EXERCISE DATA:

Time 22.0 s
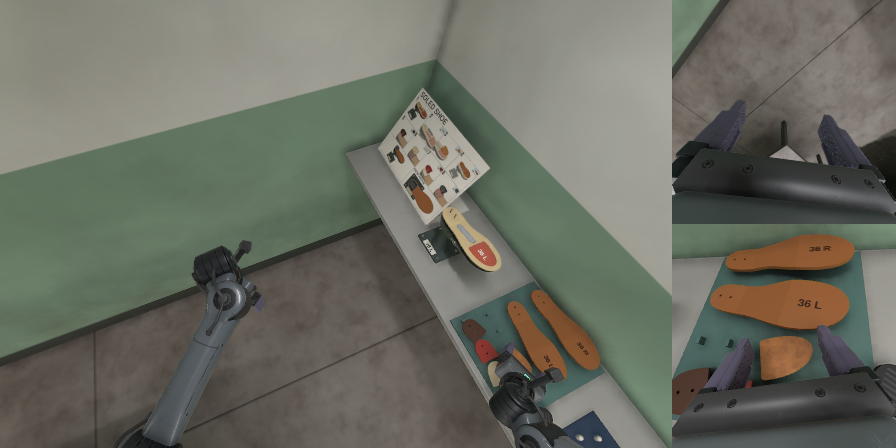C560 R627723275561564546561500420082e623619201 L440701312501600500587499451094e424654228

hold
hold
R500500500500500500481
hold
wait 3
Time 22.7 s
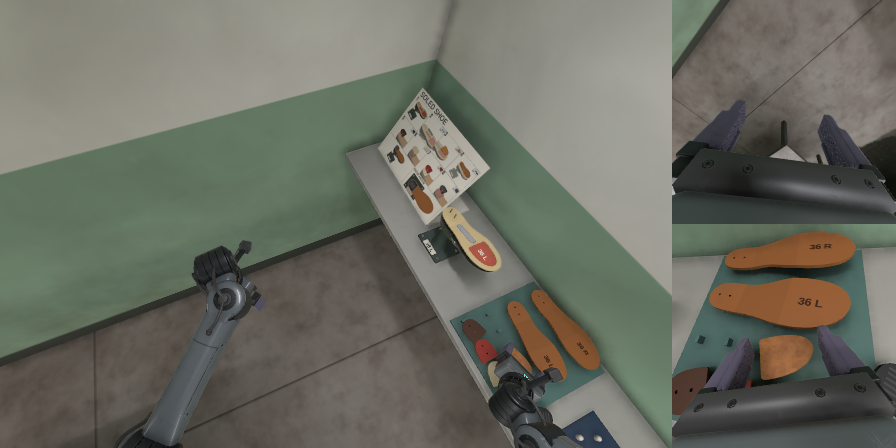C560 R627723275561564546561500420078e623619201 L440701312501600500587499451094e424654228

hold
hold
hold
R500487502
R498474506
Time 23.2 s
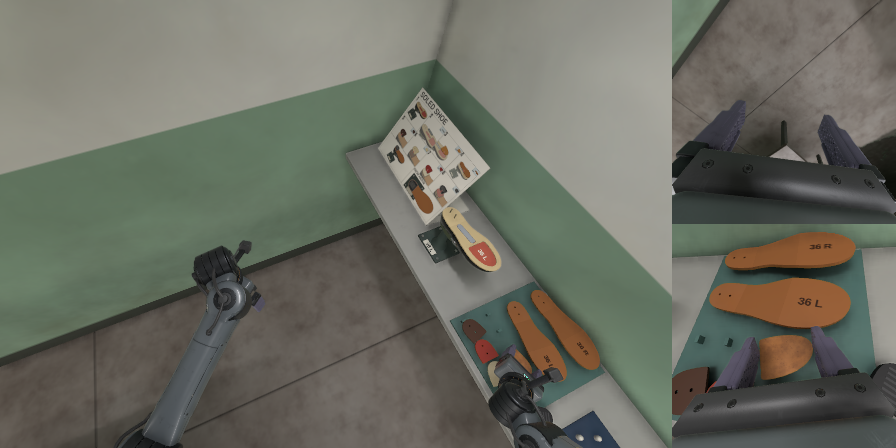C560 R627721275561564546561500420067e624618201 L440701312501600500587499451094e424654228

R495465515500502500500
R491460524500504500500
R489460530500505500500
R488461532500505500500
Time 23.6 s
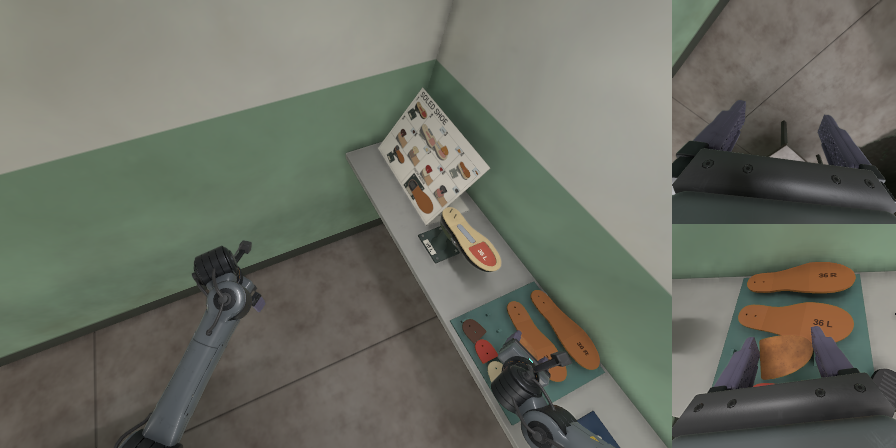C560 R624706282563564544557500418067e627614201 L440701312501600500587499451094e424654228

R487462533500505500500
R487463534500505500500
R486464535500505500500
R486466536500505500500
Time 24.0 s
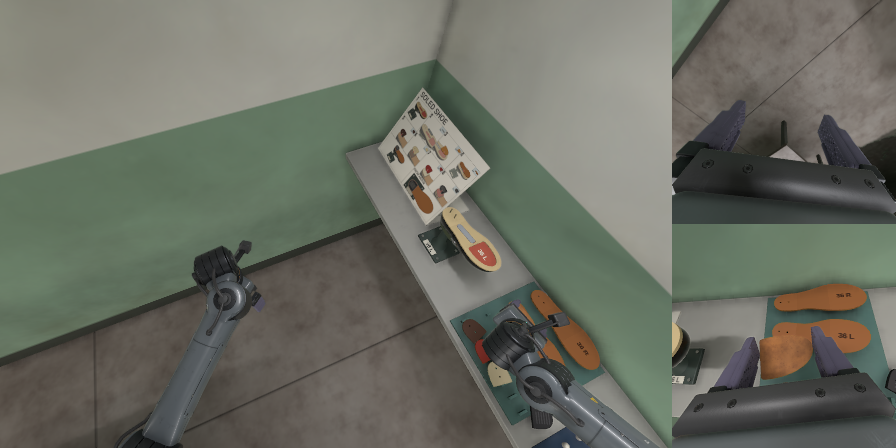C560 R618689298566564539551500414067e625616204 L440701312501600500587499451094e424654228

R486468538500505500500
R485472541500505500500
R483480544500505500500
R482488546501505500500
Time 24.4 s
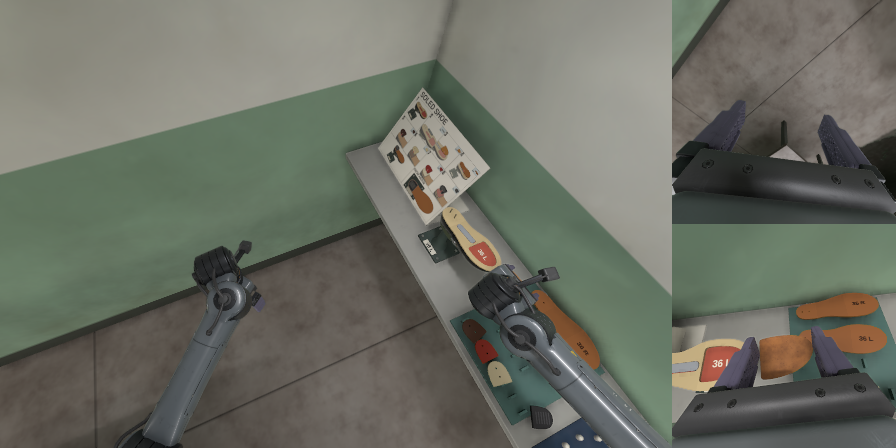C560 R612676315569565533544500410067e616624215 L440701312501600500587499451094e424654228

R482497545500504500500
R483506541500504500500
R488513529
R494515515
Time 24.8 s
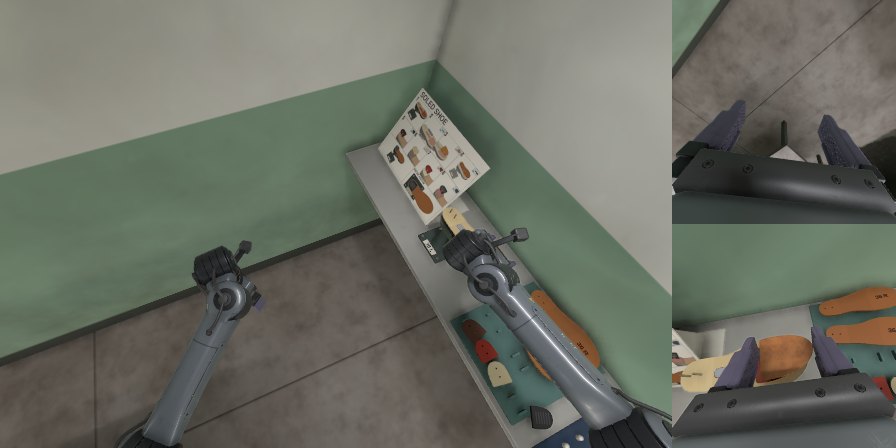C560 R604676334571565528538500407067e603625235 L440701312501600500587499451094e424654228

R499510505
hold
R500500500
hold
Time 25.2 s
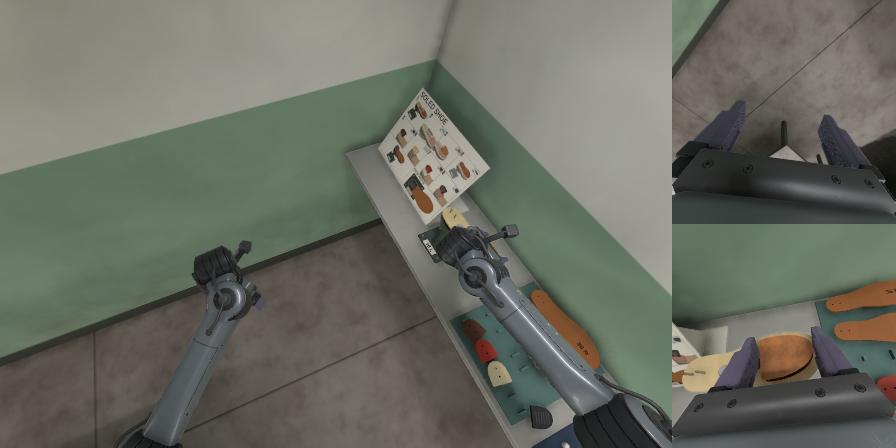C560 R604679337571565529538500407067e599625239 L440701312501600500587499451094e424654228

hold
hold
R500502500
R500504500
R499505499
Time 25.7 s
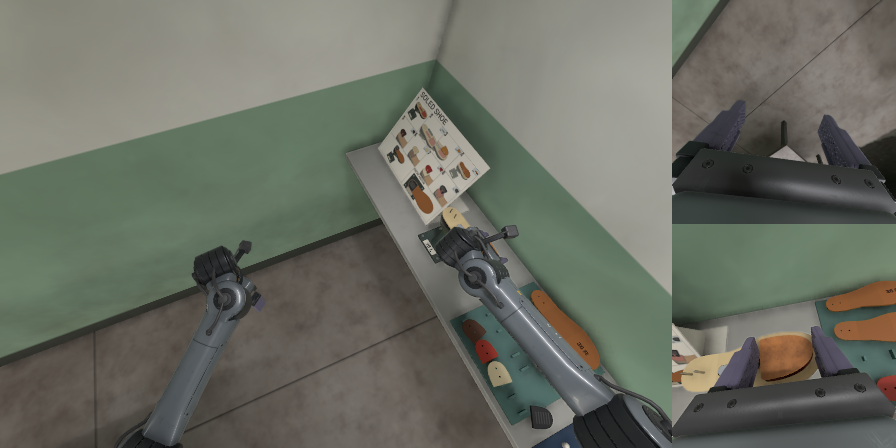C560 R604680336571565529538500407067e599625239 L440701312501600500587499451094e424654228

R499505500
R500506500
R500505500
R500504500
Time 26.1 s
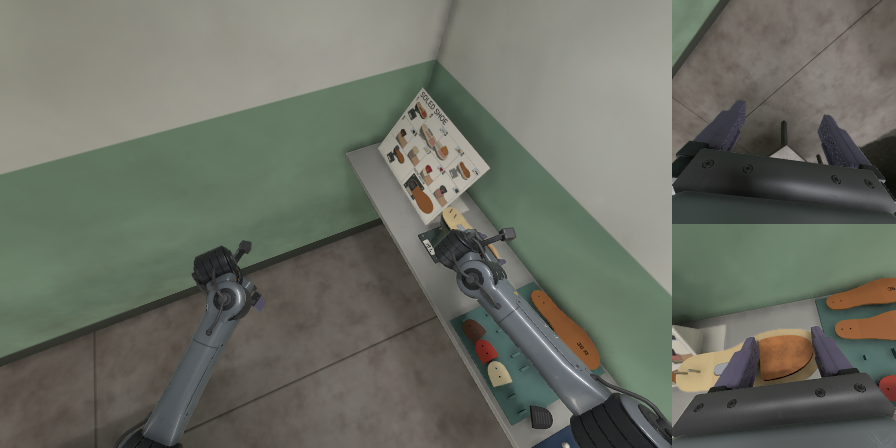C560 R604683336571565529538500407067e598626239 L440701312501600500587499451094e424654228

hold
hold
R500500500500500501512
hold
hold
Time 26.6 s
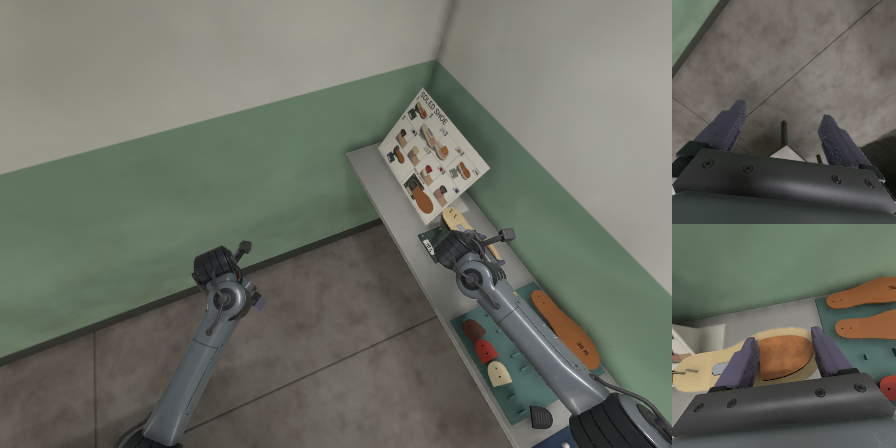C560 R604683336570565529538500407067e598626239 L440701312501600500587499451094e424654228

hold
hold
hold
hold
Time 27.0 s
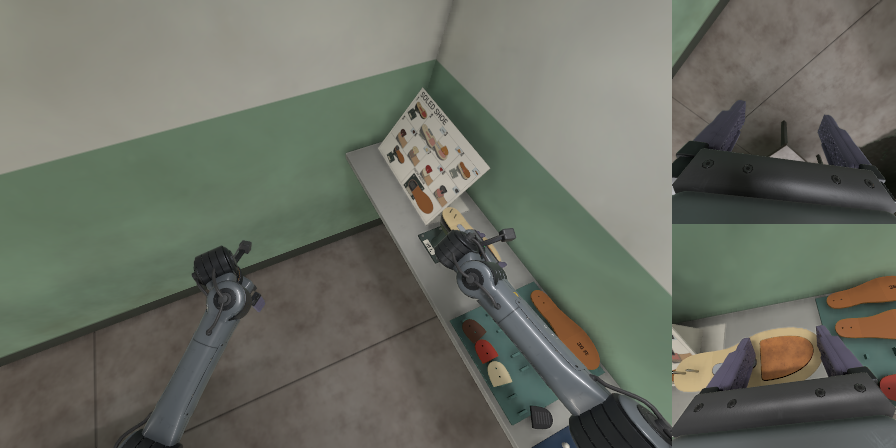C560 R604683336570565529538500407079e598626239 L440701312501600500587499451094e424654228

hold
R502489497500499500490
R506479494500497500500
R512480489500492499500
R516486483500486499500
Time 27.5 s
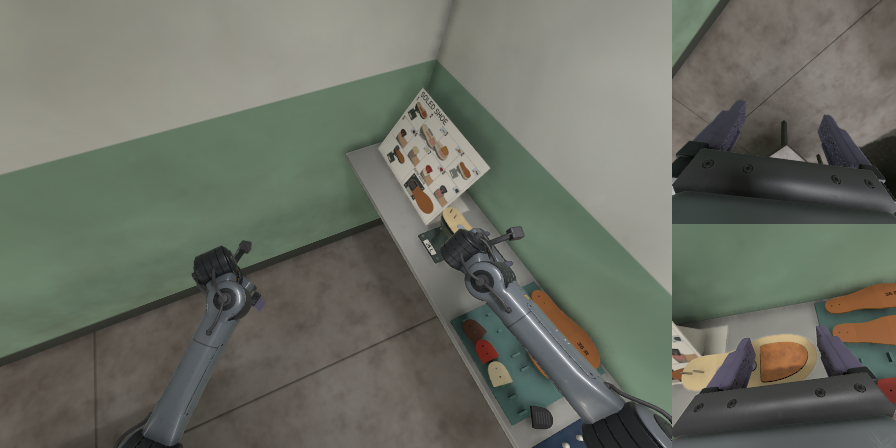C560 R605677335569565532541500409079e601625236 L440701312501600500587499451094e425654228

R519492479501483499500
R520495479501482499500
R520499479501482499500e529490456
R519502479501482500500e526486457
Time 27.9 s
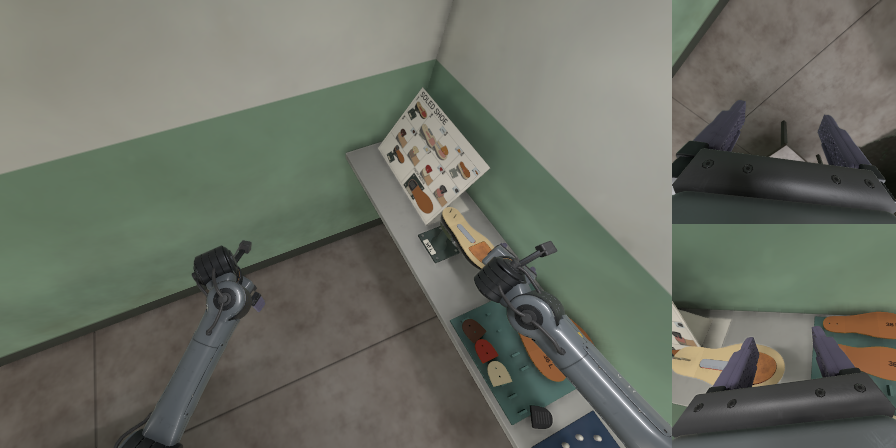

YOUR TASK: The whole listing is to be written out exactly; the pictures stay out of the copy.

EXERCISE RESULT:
Time 22.0 s
C560 R627723275561564546561500420082e623619201 L440701312501600500587499451094e424654228

hold
hold
R500500500500500500481
hold
wait 3
Time 22.7 s
C560 R627723275561564546561500420078e623619201 L440701312501600500587499451094e424654228

hold
hold
hold
R500487502
R498474506
Time 23.2 s
C560 R627721275561564546561500420067e624618201 L440701312501600500587499451094e424654228

R495465515500502500500
R491460524500504500500
R489460530500505500500
R488461532500505500500
Time 23.6 s
C560 R624706282563564544557500418067e627614201 L440701312501600500587499451094e424654228

R487462533500505500500
R487463534500505500500
R486464535500505500500
R486466536500505500500
Time 24.0 s
C560 R618689298566564539551500414067e625616204 L440701312501600500587499451094e424654228

R486468538500505500500
R485472541500505500500
R483480544500505500500
R482488546501505500500
Time 24.4 s
C560 R612676315569565533544500410067e616624215 L440701312501600500587499451094e424654228

R482497545500504500500
R483506541500504500500
R488513529
R494515515
Time 24.8 s
C560 R604676334571565528538500407067e603625235 L440701312501600500587499451094e424654228

R499510505
hold
R500500500
hold
Time 25.2 s
C560 R604679337571565529538500407067e599625239 L440701312501600500587499451094e424654228

hold
hold
R500502500
R500504500
R499505499
Time 25.7 s
C560 R604680336571565529538500407067e599625239 L440701312501600500587499451094e424654228

R499505500
R500506500
R500505500
R500504500
Time 26.1 s
C560 R604683336571565529538500407067e598626239 L440701312501600500587499451094e424654228

hold
hold
R500500500500500501512
hold
hold
Time 26.6 s
C560 R604683336570565529538500407067e598626239 L440701312501600500587499451094e424654228

hold
hold
hold
hold
Time 27.0 s
C560 R604683336570565529538500407079e598626239 L440701312501600500587499451094e424654228

hold
R502489497500499500490
R506479494500497500500
R512480489500492499500
R516486483500486499500
Time 27.5 s
C560 R605677335569565532541500409079e601625236 L440701312501600500587499451094e425654228

R519492479501483499500
R520495479501482499500
R520499479501482499500e529490456
R519502479501482500500e526486457
Time 27.9 s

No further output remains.